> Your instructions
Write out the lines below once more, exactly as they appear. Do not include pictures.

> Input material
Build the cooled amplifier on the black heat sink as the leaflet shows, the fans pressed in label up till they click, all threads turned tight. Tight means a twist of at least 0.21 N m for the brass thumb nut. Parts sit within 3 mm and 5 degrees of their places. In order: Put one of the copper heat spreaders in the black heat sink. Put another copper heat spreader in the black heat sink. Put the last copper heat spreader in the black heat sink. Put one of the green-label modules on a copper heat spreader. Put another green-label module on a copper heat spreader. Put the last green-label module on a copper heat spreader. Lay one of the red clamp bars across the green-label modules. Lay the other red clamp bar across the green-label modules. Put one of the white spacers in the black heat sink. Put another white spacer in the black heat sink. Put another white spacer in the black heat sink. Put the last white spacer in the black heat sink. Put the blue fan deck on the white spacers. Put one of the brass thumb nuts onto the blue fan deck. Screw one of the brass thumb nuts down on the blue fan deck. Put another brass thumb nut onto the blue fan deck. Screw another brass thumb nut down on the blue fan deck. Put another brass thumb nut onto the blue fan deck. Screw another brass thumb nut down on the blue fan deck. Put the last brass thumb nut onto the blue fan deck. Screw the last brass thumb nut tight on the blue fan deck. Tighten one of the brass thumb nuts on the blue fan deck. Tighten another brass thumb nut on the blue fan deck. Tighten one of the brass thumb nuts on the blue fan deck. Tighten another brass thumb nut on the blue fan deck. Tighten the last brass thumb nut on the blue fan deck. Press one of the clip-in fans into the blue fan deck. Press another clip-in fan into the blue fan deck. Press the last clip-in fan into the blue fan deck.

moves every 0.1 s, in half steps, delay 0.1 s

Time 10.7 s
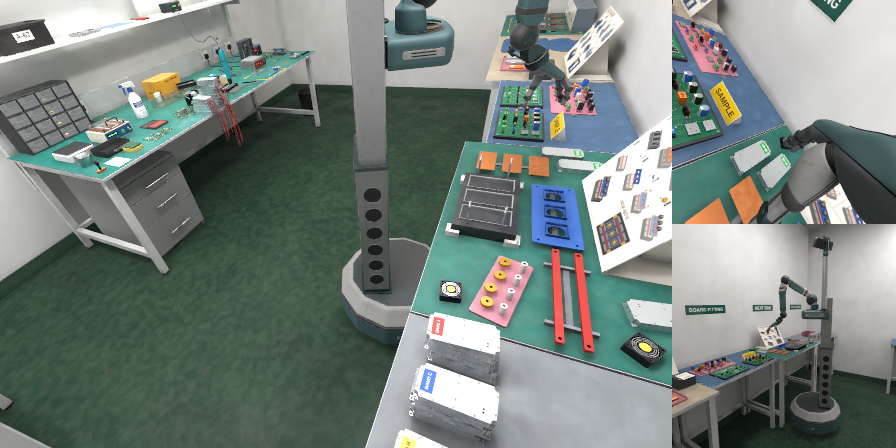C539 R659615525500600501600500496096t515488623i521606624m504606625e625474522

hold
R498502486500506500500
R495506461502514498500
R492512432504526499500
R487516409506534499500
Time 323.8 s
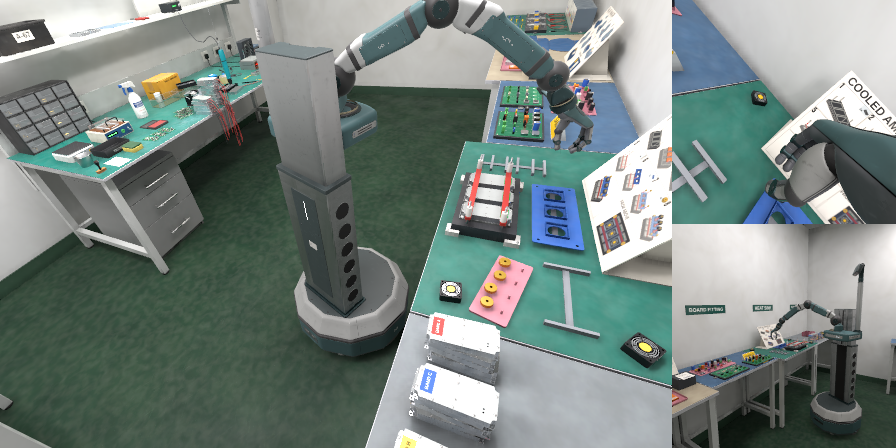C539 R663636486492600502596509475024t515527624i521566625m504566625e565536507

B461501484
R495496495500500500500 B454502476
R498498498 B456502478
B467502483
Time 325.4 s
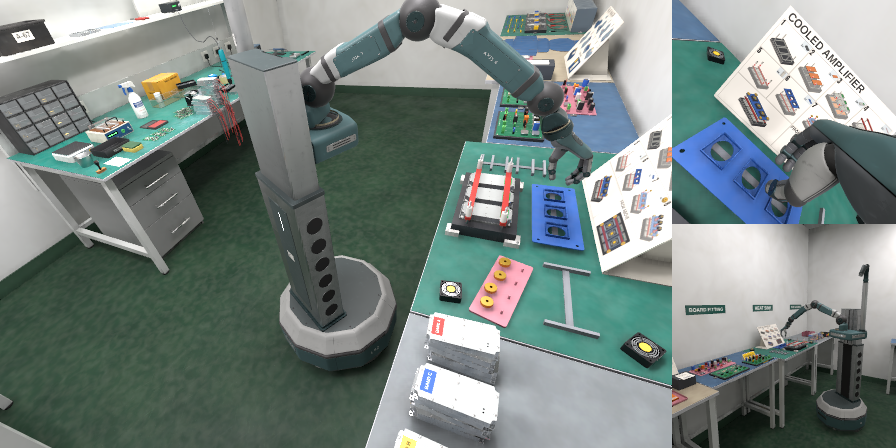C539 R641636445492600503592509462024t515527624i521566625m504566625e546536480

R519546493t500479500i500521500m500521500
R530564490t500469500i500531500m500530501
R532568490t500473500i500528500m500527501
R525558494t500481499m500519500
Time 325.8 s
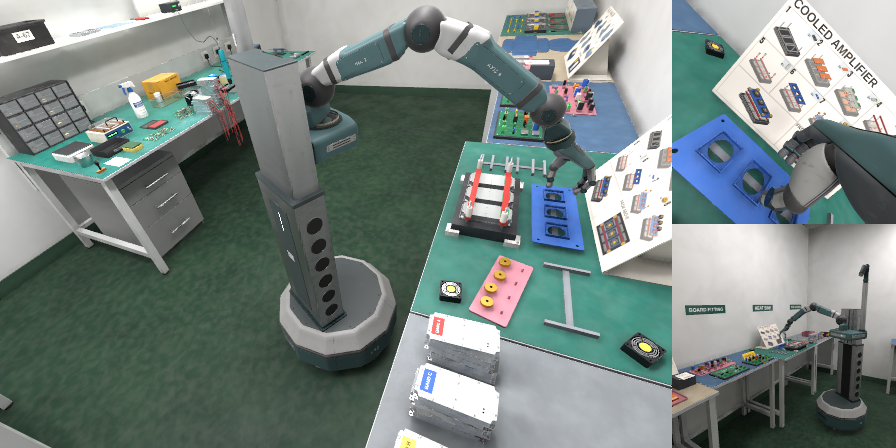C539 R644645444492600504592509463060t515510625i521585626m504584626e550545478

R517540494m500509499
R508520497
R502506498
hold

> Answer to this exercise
Build the cooled amplifier on the black heat sink as the leaflet shows, the fans pressed in label up till they click, all threads turned tight. Tight means a twist of at least 0.21 N m for the brass thumb nut. Parts sit within 3 mm and 5 degrees of their places. In order: Put one of the copper heat spreaders in the black heat sink. Put another copper heat spreader in the black heat sink. Put the last copper heat spreader in the black heat sink. Put one of the green-label modules on a copper heat spreader. Put another green-label module on a copper heat spreader. Put the last green-label module on a copper heat spreader. Lay one of the red clamp bars across the green-label modules. Lay the other red clamp bar across the green-label modules. Put one of the white spacers in the black heat sink. Put another white spacer in the black heat sink. Put another white spacer in the black heat sink. Put the last white spacer in the black heat sink. Put the blue fan deck on the white spacers. Put one of the brass thumb nuts onto the blue fan deck. Screw one of the brass thumb nuts down on the blue fan deck. Put another brass thumb nut onto the blue fan deck. Screw another brass thumb nut down on the blue fan deck. Put another brass thumb nut onto the blue fan deck. Screw another brass thumb nut down on the blue fan deck. Put the last brass thumb nut onto the blue fan deck. Screw the last brass thumb nut tight on the blue fan deck. Tighten one of the brass thumb nuts on the blue fan deck. Tighten another brass thumb nut on the blue fan deck. Tighten one of the brass thumb nuts on the blue fan deck. Tighten another brass thumb nut on the blue fan deck. Tighten the last brass thumb nut on the blue fan deck. Press one of the clip-in fans into the blue fan deck. Press another clip-in fan into the blue fan deck. Press the last clip-in fan into the blue fan deck.

moves every 0.1 s, in half steps, delay 0.1 s

Time 10.7 s
C539 R659615525500600501600500496096t515488623i521606624m504606625e625474522

hold
R498502486500506500500
R495506461502514498500
R492512432504526499500
R487516409506534499500
Time 323.8 s
C539 R663636486492600502596509475024t515527624i521566625m504566625e565536507

B461501484
R495496495500500500500 B454502476
R498498498 B456502478
B467502483
Time 325.4 s
C539 R641636445492600503592509462024t515527624i521566625m504566625e546536480

R519546493t500479500i500521500m500521500
R530564490t500469500i500531500m500530501
R532568490t500473500i500528500m500527501
R525558494t500481499m500519500
Time 325.8 s
C539 R644645444492600504592509463060t515510625i521585626m504584626e550545478

R517540494m500509499
R508520497
R502506498
hold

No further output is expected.